Side-by-side comparison
| Function-based | Feature-based | |
|---|---|---|
| Best for | Small apps, solo devs, short timelines | Larger apps, multiple devs, long-lived products |
| Finding code | By file type | By product area |
| Team parallelism | Weak—everyone touches components/ | Strong—teams own feature folders |
| Reuse | Natural for generic UI | Needs a deliberate shared/ layer |
| Onboarding | Simple at first, confusing later | Slightly more setup, clearer long term |
| My default | Prototypes & demos | Production apps |
Function-based in practice (the good version)
Function-based is not wrong for a hackathon or a landing page. I still use it when:
- The app has one main flow and fewer than ~20 components.
- I am the only developer and will ship in a week.
- The goal is speed, not a two-year roadmap.
src/ ├── components/ ├── hooks/ └── pages/
Keep it flat. Do not over-engineer folder depth for a weekend project.
Feature-based in practice (how I structure Next.js apps)
For App Router projects, I align routes and colocated code with features:
src/ ├── app/ │ ├── (auth)/ │ │ ├── login/ │ │ └── signup/ │ └── (dashboard)/ │ ├── analytics/ │ └── settings/ ├── features/ │ ├── auth/ │ │ ├── components/ │ │ ├── hooks/ │ │ └── api/ │ ├── analytics/ │ └── settings/ └── shared/ ├── components/ui/ ├── lib/ └── types/
Routes handle URLs. features/ holds domain logic. shared/ is for code that is genuinely cross-cutting—not a dumping ground for “I did not know where to put this.”
That hybrid keeps feature boundaries without banning reusable primitives.
When I switch strategies
| Project stage | What I use |
|---|---|
| MVP / proof of concept | Function-based or minimal folders |
| First paying customers | Start splitting into features/ |
| Multiple engineers | Feature-based with explicit shared/ |
| Design system heavy | shared/components/ui + feature folders |
The mistake is picking function-based because a tutorial did—and never revisiting the decision when the team doubles.
The hybrid approach (what most mature codebases become)

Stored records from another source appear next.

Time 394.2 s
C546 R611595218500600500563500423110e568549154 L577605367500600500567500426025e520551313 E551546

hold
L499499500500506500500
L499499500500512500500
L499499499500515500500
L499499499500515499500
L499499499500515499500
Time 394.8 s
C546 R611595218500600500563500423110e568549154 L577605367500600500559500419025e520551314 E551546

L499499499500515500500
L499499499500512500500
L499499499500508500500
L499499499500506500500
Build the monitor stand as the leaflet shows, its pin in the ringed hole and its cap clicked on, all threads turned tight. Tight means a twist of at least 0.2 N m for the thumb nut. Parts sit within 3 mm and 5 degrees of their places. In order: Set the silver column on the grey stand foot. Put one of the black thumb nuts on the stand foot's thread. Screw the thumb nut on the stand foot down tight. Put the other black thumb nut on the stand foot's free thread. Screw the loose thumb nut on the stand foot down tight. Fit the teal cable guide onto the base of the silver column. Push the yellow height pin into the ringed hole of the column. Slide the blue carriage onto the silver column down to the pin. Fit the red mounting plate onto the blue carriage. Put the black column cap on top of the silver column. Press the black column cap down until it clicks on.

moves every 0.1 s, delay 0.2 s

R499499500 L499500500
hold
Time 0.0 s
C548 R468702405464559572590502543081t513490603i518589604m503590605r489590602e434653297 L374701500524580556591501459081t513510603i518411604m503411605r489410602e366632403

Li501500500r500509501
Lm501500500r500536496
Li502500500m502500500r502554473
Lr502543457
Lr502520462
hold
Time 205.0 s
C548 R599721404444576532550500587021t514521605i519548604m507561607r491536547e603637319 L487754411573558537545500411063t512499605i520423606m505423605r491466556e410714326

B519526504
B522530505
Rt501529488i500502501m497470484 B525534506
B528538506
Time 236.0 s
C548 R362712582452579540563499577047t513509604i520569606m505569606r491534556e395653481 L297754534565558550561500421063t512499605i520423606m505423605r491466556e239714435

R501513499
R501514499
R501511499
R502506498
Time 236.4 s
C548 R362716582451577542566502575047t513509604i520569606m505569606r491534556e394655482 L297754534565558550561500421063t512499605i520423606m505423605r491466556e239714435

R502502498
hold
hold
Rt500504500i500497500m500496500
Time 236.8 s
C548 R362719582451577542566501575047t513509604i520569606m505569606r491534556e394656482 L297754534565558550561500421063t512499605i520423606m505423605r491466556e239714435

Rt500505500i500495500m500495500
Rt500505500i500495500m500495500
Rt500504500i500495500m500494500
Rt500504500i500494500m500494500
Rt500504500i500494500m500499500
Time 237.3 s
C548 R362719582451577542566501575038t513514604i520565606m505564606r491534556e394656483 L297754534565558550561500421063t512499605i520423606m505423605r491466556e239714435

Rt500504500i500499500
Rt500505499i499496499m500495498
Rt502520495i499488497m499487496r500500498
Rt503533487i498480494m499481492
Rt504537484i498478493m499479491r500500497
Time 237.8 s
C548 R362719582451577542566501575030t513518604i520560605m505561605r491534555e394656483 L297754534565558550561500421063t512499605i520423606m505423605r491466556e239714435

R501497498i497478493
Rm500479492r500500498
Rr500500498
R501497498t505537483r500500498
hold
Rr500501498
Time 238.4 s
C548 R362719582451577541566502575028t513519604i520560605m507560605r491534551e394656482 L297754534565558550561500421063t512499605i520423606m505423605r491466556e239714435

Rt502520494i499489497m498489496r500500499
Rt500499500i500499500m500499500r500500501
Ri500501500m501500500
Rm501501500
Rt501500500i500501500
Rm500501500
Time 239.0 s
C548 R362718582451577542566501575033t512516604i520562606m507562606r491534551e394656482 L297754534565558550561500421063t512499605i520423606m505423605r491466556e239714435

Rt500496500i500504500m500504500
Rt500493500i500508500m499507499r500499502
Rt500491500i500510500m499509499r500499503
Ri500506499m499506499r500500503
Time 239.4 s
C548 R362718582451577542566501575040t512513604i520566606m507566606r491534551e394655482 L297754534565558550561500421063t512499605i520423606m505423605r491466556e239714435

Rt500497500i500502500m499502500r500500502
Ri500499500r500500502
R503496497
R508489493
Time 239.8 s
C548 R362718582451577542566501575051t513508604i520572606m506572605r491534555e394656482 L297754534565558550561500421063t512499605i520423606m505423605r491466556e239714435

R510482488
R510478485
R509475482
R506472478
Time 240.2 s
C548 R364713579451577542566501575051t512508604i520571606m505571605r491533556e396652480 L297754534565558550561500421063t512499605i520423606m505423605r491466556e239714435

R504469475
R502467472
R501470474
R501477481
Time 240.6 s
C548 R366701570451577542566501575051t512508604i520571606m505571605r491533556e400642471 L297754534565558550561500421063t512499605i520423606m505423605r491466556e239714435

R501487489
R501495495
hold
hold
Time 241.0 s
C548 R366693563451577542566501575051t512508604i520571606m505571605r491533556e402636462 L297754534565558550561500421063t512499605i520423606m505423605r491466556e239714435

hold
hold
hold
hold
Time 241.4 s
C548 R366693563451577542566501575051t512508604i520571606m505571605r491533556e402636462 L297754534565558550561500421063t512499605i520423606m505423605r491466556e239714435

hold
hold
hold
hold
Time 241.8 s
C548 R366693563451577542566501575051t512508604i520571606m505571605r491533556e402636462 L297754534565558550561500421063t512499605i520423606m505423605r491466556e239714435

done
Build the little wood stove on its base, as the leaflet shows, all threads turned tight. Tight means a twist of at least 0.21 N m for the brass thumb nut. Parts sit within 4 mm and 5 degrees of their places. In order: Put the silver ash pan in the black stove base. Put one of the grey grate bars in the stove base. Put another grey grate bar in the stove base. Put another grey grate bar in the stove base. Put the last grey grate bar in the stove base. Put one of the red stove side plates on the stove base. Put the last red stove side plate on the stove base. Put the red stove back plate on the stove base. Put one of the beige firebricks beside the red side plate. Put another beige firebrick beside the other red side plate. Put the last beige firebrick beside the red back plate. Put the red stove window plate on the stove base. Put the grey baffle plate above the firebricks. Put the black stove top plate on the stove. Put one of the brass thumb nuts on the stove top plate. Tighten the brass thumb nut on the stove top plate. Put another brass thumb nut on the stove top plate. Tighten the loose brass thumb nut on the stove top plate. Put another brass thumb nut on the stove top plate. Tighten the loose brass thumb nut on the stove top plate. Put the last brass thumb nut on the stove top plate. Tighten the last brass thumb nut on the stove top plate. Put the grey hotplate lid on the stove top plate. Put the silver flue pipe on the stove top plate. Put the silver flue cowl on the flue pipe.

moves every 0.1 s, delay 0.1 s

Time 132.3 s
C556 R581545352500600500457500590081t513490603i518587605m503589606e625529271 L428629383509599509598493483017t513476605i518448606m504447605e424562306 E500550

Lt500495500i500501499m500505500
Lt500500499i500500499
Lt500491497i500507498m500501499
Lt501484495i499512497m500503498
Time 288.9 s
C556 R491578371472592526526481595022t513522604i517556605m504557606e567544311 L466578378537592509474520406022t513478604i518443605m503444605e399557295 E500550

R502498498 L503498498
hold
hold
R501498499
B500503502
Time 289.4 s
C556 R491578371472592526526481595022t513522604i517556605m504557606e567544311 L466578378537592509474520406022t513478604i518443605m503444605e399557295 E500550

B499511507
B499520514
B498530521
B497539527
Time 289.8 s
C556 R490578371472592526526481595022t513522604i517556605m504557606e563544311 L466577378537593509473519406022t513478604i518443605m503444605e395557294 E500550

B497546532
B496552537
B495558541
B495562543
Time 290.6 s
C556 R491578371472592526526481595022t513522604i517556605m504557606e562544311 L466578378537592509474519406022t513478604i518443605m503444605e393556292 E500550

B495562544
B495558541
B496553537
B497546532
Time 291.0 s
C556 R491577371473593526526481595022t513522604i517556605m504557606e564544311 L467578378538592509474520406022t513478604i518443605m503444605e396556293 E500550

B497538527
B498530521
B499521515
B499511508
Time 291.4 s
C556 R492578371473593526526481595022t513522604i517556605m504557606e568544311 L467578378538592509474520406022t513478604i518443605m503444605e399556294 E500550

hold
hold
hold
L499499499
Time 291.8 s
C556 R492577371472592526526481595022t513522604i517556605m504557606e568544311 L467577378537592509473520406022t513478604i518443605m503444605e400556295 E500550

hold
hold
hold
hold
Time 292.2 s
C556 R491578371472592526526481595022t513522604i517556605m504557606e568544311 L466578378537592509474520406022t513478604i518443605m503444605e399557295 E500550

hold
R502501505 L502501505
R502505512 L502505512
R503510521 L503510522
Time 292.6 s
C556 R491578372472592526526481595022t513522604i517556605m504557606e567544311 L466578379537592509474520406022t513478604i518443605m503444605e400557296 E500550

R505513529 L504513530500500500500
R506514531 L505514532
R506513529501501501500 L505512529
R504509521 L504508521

Almost every large codebase ends up hybrid:
- Feature folders for product logic.
- Shared / ui / lib for primitives and cross-cutting utilities.
- App router segments that mirror feature names where it helps.
You do not have to be purist. You have to be intentional.
Conclusion
Function-based organization wins on day one: it is simple, familiar, and easy to grep.
Feature-based organization wins on day three hundred: when the app has real modules, real teams, and real merge conflicts.
I have been team feature-based since the beginning because I optimize for where the project is going, not just where it starts. If you are building something meant to last—with more than one developer or more than one major flow—organize by feature. Your future self (and your teammates) will thank you.
If you are still on function-based folders and the components/ directory is starting to feel like a junk drawer, that is usually the signal. Split one feature out, see how it feels, and grow from there.